Zirin is to be commended for taking on such a broad project that is ultimately aimed at a general audience. Sport includes all kinds of activities, from professional baseball, basketball, or football, to college athletics to recreational games. To narrow the scope, Zirin orients A People's History around two themes. First, he discusses key episodes in the ways that athletes intervene in political culture. He includes, for instance, how Muhammad Ali's stance against the Vietnam war contributed to anti-war sentiment in general. Or, how the Gay Olympics (beginning in 1982) challenged stereotypes and prejudices about homophobia, competition, athleticism, and machismo. Zirin's own expertise is the converging history of race and its relation to sports (although he does not extensively discuss, after the first chapter, the place or exclusion of indigenous Americans, although I'm sure he does elsewhere...), he makes sure to highlight, in most chapters, the struggles of women and often African-American women. This diversity is reflective of the variety of activities, for many people, included under the term sports (I might also note that he does not spend much time on sports and ableism; the list of omissions could probably be extended--such are the pitfalls of such a wide-ranging and evolving topic). 

Zirin has published numerous books on such episodes. In A People's History, Zirin organizes the material around a second theme, which we could say is the professionalization and commodification of sports, the ways in which sports activities have become a multi-billion dollar industry. Even if one does not associate sports with cultural backlash, the big three--baseball, basketball, and football--often present a spectacle of overpaid and spoiled athletes with little concern for the ways that the owners fleece the fans. In other works, Zirin advances a convincing case that this viewpoint implicitly accepts the standpoint of sports' management, as an ideological leverage against players, and more importantly, players' unions (see here, and this piece doesn't even touch the way that the owners so often fleece the public by demanding publicly funded sports complexes). 

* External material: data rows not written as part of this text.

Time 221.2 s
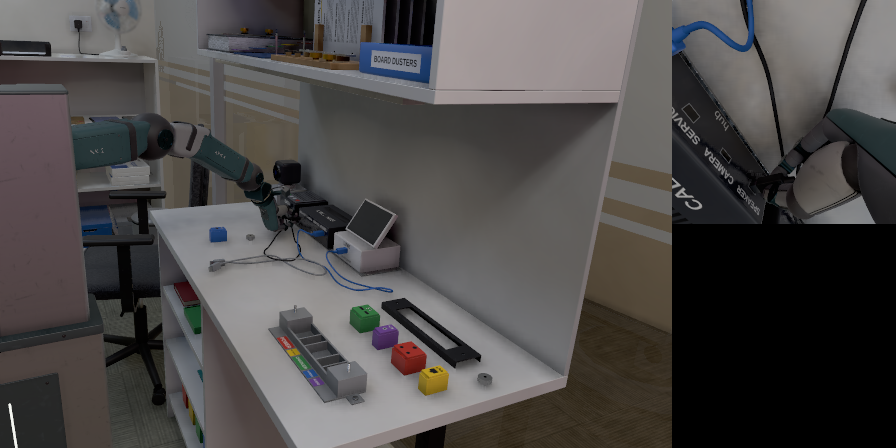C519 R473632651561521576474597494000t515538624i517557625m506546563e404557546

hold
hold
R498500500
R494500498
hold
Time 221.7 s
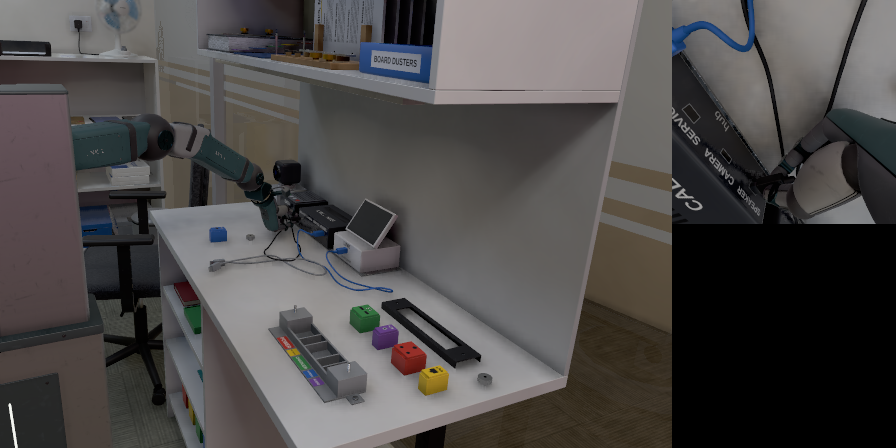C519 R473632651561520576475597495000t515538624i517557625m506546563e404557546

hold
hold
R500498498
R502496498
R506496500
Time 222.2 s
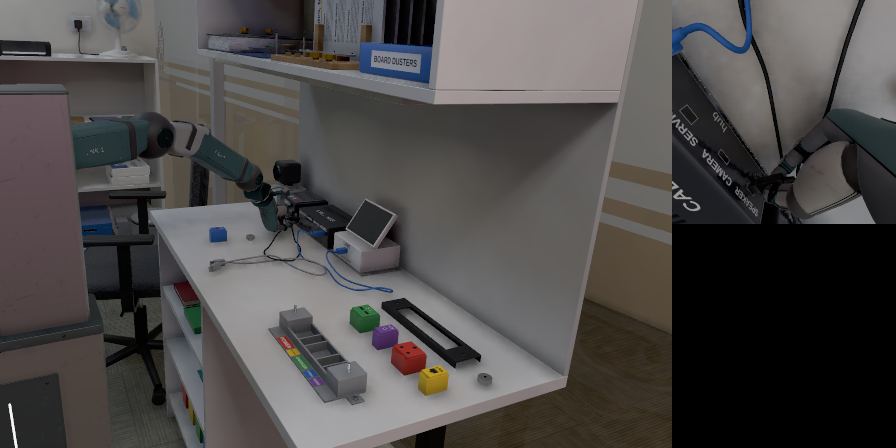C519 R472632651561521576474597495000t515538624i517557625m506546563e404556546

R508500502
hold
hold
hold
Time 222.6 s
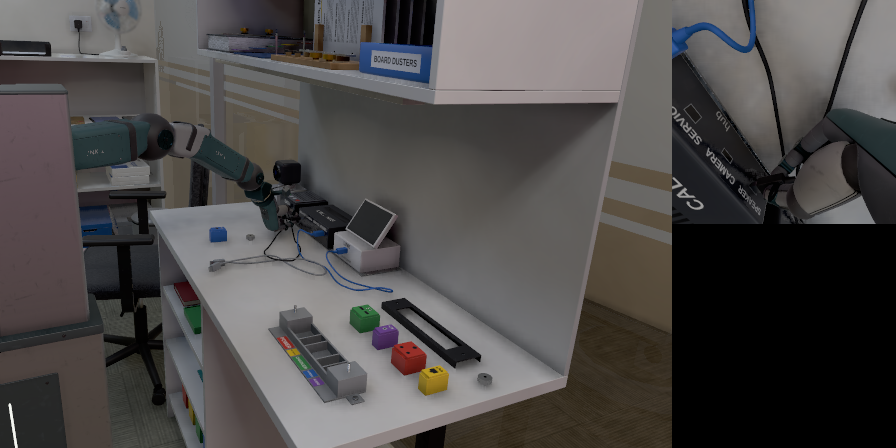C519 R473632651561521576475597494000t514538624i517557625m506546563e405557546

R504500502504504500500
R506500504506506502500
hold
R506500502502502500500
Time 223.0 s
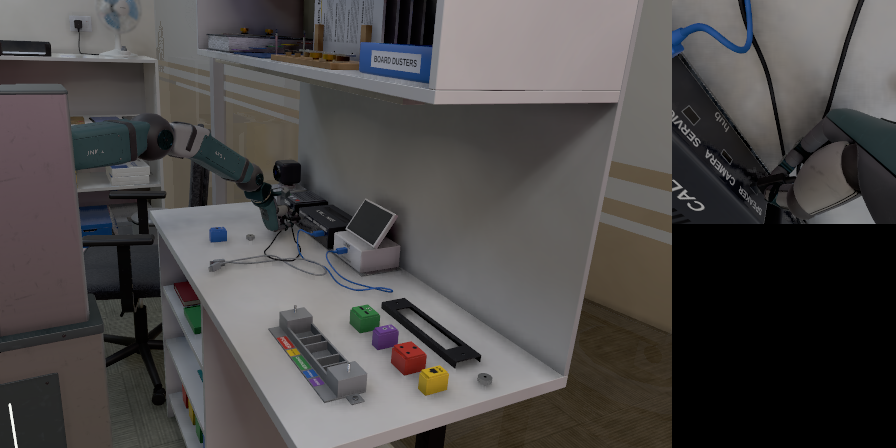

In A People's History, Zirin seeks to explain how we got here by showing that sports are imbricated in society at large; hence when society enters into a phase of intensifying social struggle, athletes will also (although it is interesting to note how often the sports-writing establishment consistently sides with the backlash). To summarize, from Zirin:
Driven by twenty-four-hour cable television and an expanding global audience, the 1980s saw a deluge of dollars flow into sports. But it's hard not to see sports in the 1980s following a pattern we have already seen in the 1920s and 1950s. In those decades, the sports explosion occurred against a backdrop of a nation weary from war, well heeled from economic recovery, and enjoying the spread of new leisure technologies: radio in the twenties and television in the fifties. The eighties held similar dynamics, with cable television being the techno-bauble of the decade. But while all three eras share similar terrains, the stronger thread is an environment feeding on political backlash (211).
In many ways, sports has not yet recovered from this political backlash, what I would say is the backlash of neoliberalism. New media technologies have made sports even more attractive for capital. Today, for instance, the same thing that makes, for instance, watching baseball fun--the suspense concerning the outcome, the wild and remarkable plays (good and bad)--makes it attractive for television advertising, since a game is best watched as it unfolds, unlike so much television which can be downloaded later. In the recent sale of the Los Angeles Dodgers, for $2.15 billion (more than twice the price of the previous sale, that of the Chicago Cubs), the price is still dwarfed by the estimated value of television rights alone (this article puts the rights at $4 billion).

Nevertheless, beyond A People's History, Zirin has continued to chronicle the intersections of sports and politics; that athletes have drawn connections between their labor struggles (the NBA lockout, for instance, turned on the treatment and remuneration of role players) and the Occupy movement, or taken on issues of race and violence (here and here), may yet prove that sports could again be, as Zirin writes, a "motor for inclusion" and resistance.